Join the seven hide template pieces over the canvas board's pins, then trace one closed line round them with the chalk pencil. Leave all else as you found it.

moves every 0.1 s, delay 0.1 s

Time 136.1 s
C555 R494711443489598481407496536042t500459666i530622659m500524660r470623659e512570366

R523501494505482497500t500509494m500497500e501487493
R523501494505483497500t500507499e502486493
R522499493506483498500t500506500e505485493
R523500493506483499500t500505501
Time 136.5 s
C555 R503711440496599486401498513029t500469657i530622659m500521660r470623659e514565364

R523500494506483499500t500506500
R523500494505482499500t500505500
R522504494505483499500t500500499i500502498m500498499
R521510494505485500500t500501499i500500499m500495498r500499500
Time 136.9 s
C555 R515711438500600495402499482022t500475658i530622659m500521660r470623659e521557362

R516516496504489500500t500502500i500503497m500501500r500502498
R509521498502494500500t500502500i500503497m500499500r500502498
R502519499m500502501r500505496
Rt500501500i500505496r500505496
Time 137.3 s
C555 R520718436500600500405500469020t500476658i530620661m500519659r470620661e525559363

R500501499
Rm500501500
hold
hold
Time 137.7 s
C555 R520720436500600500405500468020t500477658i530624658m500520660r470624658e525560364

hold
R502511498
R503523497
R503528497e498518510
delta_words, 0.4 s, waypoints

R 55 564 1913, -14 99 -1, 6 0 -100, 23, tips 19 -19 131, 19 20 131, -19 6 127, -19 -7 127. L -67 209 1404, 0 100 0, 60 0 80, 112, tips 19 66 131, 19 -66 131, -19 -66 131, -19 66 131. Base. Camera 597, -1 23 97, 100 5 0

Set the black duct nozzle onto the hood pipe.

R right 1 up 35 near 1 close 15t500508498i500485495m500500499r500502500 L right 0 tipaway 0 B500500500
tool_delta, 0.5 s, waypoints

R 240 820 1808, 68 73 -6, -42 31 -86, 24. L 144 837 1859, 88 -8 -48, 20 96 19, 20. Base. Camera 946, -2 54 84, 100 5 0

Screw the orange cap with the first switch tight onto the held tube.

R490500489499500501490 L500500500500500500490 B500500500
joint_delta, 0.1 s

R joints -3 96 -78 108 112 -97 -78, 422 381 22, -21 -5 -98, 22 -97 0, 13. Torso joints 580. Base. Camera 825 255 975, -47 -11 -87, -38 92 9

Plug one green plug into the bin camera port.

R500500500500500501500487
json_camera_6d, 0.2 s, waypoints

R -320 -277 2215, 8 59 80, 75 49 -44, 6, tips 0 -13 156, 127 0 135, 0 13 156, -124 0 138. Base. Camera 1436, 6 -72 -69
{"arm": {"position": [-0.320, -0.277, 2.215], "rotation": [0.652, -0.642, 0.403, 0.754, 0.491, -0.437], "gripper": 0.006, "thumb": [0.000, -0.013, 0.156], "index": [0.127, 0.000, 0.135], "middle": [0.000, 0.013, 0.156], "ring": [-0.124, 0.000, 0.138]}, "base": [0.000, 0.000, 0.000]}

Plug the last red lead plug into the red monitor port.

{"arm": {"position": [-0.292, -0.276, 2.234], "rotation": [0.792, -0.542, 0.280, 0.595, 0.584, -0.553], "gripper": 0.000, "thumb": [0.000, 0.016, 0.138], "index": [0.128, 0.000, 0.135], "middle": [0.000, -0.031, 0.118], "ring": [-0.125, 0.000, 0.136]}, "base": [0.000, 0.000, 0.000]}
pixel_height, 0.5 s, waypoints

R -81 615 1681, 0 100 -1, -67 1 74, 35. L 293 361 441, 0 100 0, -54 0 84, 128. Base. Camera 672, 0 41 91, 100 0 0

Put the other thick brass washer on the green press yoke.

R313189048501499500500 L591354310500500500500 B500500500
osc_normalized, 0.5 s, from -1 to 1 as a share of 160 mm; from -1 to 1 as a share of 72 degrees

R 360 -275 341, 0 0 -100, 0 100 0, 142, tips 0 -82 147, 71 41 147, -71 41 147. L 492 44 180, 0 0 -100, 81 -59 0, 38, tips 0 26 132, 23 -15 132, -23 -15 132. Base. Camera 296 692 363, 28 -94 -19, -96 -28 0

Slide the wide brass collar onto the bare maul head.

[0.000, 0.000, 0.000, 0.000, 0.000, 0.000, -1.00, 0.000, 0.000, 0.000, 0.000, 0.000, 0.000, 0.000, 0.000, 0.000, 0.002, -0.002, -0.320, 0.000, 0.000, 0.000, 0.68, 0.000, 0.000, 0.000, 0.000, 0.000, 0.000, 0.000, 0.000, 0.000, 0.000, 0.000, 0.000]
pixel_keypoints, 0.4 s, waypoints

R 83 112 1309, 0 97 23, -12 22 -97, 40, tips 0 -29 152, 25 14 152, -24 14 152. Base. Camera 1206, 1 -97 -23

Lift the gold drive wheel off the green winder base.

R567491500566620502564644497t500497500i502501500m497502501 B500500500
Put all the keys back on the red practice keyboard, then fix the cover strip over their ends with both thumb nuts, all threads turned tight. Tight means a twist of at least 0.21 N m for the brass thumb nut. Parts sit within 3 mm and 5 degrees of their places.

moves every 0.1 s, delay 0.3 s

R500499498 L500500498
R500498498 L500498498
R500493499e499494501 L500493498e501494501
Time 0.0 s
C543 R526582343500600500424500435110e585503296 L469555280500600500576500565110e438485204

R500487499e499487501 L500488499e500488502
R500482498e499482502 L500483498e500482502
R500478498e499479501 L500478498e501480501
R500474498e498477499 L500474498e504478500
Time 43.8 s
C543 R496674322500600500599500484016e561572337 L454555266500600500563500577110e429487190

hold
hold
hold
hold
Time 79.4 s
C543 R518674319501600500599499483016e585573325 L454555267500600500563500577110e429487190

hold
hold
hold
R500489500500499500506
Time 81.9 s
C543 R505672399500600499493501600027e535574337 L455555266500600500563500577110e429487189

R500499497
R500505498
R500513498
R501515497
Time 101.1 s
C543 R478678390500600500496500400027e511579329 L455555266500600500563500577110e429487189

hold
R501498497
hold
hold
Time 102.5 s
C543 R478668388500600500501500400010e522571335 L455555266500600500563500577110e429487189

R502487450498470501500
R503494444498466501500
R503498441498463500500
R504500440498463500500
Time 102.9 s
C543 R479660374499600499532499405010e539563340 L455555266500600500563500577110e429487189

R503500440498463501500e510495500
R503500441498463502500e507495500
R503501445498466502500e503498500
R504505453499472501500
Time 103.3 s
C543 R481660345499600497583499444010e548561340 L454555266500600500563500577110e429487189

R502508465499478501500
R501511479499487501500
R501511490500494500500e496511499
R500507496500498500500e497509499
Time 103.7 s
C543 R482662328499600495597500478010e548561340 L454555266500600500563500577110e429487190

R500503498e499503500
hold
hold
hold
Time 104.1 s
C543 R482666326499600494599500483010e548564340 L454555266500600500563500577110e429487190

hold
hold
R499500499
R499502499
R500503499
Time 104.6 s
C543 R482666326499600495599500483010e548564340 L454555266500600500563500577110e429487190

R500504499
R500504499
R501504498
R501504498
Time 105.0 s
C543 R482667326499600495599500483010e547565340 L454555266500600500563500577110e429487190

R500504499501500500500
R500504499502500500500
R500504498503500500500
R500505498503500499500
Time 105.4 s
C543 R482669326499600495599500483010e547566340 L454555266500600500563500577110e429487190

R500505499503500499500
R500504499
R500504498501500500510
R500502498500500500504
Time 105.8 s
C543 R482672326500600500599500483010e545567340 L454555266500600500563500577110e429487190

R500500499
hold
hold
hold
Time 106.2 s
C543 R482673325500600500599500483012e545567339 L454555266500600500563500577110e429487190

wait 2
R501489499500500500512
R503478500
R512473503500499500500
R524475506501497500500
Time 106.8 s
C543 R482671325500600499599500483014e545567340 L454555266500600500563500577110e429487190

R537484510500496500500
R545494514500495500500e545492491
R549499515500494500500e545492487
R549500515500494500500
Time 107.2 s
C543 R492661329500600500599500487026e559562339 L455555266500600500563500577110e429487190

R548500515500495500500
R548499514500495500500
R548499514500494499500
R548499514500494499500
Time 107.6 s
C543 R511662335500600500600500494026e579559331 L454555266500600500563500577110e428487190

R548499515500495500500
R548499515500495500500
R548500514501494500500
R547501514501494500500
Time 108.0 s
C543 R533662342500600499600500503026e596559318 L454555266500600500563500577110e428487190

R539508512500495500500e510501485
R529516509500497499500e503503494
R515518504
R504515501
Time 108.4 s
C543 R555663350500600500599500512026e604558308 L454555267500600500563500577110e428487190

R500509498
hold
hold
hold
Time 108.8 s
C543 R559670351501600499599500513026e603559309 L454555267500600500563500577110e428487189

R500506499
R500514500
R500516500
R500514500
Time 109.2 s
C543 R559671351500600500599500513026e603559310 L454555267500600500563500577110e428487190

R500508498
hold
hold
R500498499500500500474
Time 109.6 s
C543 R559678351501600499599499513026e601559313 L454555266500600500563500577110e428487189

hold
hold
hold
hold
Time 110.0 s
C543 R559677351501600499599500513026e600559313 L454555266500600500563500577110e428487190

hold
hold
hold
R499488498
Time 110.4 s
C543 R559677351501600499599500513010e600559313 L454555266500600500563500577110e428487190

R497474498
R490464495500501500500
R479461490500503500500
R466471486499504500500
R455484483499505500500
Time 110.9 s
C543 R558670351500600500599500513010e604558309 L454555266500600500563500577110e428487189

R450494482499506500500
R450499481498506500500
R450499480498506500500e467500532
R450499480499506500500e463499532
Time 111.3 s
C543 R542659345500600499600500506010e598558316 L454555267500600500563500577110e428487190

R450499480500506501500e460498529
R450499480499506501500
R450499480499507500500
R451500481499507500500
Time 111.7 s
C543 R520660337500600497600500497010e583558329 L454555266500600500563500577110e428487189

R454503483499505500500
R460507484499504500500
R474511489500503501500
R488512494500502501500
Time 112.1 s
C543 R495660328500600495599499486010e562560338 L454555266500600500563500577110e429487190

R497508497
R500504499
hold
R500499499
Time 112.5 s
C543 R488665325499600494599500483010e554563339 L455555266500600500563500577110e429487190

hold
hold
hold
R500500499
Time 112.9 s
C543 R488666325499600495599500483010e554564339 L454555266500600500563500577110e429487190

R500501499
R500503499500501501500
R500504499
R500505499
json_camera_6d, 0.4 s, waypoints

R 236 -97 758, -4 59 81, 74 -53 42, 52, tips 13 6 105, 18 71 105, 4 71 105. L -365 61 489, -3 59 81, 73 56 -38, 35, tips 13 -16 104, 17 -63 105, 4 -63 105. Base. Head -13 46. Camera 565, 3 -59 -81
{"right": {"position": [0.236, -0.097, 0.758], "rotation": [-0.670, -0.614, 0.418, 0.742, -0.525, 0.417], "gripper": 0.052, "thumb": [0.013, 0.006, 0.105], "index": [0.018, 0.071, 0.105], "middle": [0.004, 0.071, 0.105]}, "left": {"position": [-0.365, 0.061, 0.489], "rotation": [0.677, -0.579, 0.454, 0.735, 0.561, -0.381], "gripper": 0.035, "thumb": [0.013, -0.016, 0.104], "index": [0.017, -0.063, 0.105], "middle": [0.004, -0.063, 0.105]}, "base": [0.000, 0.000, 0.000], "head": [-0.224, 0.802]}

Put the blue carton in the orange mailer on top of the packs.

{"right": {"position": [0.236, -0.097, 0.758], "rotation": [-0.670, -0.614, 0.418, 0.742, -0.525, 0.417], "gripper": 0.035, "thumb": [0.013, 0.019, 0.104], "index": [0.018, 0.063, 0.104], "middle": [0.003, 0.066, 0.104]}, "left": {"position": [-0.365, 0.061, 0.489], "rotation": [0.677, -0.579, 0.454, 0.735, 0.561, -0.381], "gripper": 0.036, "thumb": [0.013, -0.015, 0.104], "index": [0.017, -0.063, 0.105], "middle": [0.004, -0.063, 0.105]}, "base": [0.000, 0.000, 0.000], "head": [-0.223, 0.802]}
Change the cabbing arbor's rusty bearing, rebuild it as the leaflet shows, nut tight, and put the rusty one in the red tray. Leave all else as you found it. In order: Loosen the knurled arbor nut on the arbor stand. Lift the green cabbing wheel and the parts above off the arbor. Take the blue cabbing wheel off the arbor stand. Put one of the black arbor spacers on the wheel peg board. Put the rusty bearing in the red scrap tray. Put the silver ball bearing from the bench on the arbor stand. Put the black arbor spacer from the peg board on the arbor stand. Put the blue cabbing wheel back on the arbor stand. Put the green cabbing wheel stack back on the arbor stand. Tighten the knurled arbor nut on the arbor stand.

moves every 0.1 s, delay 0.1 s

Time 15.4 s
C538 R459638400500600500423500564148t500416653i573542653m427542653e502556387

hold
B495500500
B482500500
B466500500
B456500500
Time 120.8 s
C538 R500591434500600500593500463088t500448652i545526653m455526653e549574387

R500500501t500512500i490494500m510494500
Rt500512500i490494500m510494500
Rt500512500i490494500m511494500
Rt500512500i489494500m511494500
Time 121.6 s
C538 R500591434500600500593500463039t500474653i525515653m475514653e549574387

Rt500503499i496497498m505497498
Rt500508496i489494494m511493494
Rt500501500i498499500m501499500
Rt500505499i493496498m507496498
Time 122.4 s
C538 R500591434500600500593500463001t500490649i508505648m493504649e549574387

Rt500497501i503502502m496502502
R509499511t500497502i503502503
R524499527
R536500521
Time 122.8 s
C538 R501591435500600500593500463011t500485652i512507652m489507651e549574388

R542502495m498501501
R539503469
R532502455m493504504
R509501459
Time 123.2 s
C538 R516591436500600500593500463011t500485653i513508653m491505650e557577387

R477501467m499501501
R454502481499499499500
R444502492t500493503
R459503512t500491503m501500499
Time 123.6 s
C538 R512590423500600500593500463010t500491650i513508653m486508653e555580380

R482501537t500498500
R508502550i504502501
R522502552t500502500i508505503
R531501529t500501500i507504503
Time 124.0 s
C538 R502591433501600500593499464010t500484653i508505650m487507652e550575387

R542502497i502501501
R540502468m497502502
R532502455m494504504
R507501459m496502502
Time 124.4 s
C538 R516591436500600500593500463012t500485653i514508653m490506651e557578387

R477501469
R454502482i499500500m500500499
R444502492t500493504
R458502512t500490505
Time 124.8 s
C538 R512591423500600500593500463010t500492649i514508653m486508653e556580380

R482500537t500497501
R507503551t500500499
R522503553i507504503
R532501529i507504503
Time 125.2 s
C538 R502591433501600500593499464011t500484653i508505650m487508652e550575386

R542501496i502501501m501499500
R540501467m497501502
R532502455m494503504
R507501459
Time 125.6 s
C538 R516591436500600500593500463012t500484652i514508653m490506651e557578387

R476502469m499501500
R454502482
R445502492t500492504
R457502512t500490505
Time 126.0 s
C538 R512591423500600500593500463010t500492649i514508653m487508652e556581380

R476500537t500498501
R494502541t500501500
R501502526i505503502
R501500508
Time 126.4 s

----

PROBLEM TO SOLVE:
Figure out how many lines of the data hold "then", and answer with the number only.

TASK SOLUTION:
2